Renaming of a neighborhood
For Maya Counter ’24, honoring a notable Black educator, and setting right a historical wrong
Maya Counter ’24 was only an infant when her neighborhood school in Cambridge was renamed from the Agassiz School to the Baldwin School. This moment would later take on untold significance for her in high school and later at Harvard where she graduates this month.
In 2002, the Cambridge School Committee voted unanimously to shed Louis Agassiz’s name and legacy of racist ideology from the elementary school and replace it with that of Maria L. Baldwin, honoring the school’s first Black principal who led the school starting in 1889.
Growing up on Sacramento Street, the very street where the Baldwin School is located — “It is like a little heart of Cambridge”— Counter always felt connected to the school’s namesake, who was celebrated throughout the halls on posters and plaques.
“She was an incredible person, a civic leader, and awesome person within the community,” Counter said.
Baldwin was born in Cambridge in 1856, attending public schools that were racially integrated (codified by Massachusetts law in 1855).

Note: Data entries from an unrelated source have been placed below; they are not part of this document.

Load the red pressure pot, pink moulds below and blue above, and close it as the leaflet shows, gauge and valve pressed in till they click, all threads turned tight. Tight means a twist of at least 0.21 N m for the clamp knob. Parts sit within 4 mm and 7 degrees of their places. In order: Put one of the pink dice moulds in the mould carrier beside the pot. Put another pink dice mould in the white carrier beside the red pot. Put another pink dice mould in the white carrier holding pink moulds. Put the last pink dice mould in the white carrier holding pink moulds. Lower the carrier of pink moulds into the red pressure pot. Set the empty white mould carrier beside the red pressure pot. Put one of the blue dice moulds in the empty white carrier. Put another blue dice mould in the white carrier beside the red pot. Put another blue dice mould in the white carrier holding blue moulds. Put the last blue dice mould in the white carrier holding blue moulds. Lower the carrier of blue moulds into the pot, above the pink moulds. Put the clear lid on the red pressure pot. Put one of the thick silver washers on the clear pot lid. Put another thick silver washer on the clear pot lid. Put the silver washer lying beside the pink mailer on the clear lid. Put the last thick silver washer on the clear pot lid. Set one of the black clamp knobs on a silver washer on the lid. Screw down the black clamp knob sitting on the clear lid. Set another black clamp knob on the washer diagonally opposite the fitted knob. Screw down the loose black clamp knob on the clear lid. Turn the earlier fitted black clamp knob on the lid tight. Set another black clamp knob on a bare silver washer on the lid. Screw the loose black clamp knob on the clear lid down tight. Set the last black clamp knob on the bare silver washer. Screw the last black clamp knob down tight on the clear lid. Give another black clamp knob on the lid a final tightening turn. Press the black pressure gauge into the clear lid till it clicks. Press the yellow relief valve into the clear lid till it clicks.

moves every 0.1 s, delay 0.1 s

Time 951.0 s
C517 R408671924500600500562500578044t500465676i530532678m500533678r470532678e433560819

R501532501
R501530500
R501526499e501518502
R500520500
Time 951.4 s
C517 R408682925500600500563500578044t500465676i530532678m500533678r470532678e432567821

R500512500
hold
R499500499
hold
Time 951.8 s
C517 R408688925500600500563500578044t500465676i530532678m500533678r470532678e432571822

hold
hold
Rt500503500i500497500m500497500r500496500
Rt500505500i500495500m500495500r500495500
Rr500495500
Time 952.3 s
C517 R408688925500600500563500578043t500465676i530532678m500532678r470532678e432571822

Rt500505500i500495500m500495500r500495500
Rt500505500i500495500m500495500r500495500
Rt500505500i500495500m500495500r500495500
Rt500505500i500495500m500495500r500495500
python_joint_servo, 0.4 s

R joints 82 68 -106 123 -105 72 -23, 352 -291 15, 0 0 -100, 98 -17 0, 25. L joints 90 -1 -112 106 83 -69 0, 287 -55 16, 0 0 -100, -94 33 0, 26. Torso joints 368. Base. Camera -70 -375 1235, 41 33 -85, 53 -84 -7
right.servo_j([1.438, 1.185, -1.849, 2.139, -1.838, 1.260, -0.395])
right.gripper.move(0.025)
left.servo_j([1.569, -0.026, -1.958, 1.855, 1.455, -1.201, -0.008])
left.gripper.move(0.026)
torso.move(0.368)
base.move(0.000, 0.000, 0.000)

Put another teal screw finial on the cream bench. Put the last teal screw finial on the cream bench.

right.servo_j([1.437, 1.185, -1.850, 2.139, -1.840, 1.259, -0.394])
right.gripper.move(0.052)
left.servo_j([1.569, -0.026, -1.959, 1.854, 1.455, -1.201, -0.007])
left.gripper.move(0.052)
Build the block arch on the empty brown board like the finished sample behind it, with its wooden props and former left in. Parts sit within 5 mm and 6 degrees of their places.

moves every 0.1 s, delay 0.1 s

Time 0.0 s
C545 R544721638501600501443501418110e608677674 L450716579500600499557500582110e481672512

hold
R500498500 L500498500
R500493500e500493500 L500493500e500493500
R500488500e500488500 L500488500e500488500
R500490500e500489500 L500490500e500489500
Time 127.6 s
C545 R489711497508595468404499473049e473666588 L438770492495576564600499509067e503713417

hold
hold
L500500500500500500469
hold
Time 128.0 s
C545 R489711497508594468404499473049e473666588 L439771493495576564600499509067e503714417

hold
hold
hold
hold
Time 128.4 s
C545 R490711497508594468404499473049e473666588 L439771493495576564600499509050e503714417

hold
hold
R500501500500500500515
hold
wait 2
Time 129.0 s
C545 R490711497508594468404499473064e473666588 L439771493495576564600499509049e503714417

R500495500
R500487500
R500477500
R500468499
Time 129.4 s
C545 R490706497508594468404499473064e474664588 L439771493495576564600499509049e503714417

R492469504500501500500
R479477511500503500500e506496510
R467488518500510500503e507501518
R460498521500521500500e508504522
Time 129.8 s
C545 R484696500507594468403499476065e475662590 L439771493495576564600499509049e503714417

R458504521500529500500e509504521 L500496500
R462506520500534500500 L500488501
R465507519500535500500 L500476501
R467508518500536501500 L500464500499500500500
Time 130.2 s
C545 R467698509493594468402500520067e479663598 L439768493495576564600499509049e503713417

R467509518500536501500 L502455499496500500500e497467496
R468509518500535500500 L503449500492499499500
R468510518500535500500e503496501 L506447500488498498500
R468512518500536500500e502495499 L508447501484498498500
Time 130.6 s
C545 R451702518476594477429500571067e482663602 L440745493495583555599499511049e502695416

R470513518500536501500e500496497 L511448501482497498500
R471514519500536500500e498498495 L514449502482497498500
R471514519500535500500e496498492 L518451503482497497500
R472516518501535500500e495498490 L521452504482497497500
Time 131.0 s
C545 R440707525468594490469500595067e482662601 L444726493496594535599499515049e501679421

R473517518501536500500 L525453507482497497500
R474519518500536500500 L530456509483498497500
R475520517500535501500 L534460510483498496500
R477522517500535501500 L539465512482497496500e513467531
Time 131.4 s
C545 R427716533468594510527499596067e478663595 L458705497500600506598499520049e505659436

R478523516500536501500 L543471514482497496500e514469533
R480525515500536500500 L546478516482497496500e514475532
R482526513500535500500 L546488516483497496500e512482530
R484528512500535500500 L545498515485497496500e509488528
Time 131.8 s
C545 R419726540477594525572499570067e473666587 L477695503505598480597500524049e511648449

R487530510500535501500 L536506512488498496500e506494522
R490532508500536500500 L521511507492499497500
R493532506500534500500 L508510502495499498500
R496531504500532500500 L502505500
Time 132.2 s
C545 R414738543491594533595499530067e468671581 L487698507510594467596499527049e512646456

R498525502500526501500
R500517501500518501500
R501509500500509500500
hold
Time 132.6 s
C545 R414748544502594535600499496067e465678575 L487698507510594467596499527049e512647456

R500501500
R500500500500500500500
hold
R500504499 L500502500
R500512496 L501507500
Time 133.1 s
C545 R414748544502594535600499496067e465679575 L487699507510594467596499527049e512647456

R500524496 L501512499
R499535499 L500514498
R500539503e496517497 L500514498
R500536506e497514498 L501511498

She graduated from Cambridge High School in 1874, earned a teaching certificate in 1875, and in 1881, she secured a full-time position at the Agassiz School, then a predominantly white, middle-class school, becoming the only Black teacher in Cambridge. Within eight years, she was recommended to replace the retiring principal of the Agassiz, making her the first Black principal in Massachusetts and the Northeast.
“Baldwin was remembered by students and colleagues for her quiet authority, her love of literature and poetry, and her affection for and nurturing of her pupils,” Beth Folsom, program manager for History Cambridge (formerly the Cambridge Historical Society), wrote in 2021.
Among the children Baldwin educated was Edward Estlin Cummings, who famously grew up to become the notable American poet e.e. cummings. He reflected nearly 60 years later on his beloved principal “blessed with a delicious voice, charming manners, and a deep understanding of children.” “Never did any semidivine dictator more gracefully and easily rule a more unruly and less graceful populace,” and “from her I marvellingly learned that the truest power is gentleness,” he wrote.
Despite the school’s renaming, the Agassiz neighborhood name remained. Counter recalled her early unease, “When I was old enough to understand why my elementary school name changed, I started questioning why the Agassiz neighborhood was still named the Agassiz neighborhood. And then learning more about how he used science to classify Black people as inferior, I felt almost awkward being a Black person walking around the neighborhood I love. Thinking about that name representing me in the community, it just didn’t sit right with me.”
By the time Counter was at Cambridge Rindge and Latin High School and studying Agassiz’s writings for an AP U.S. History class, her frustration grew. She began a campaign for the Agassiz neighborhood to change its name. The new name would unquestionably be Baldwin. “There was no other person I wanted to advocate for.”
She began reaching out to Cambridge city councilors, talking to local activists, and attending community meetings. The initiative did not pass the first time, but she regrouped and spent the next three years working closely with the support of Cambridge City Councilors Sumbul Siddiqui and E. Denise Simmons and Agassiz Baldwin Community Center Co-Executive Director Phoebe Sinclair. The effort channeled through the sometimes obscure and tedious processes of local government.
“I just knew at the bottom of my heart that people didn’t like the name. It wasn’t just me. I trusted that,” she said.
In August 2021 the Cambridge City Council voted 9-0 to rename the neighborhood to Baldwin. Counter celebrated the change as an undergraduate on the cusp of her sophomore year at Harvard College. “I think it’s important to recognize the people who have historically been pushed out of being honored, despite their incredible work, especially because of the color of their skin. If we can do that today, why not?
“There’s a lot more work to do,” she said. “We live in this country, and it has a lot of scary legacies. I would encourage people to just question everything they see on the streets and be open to relearning and unlearning.”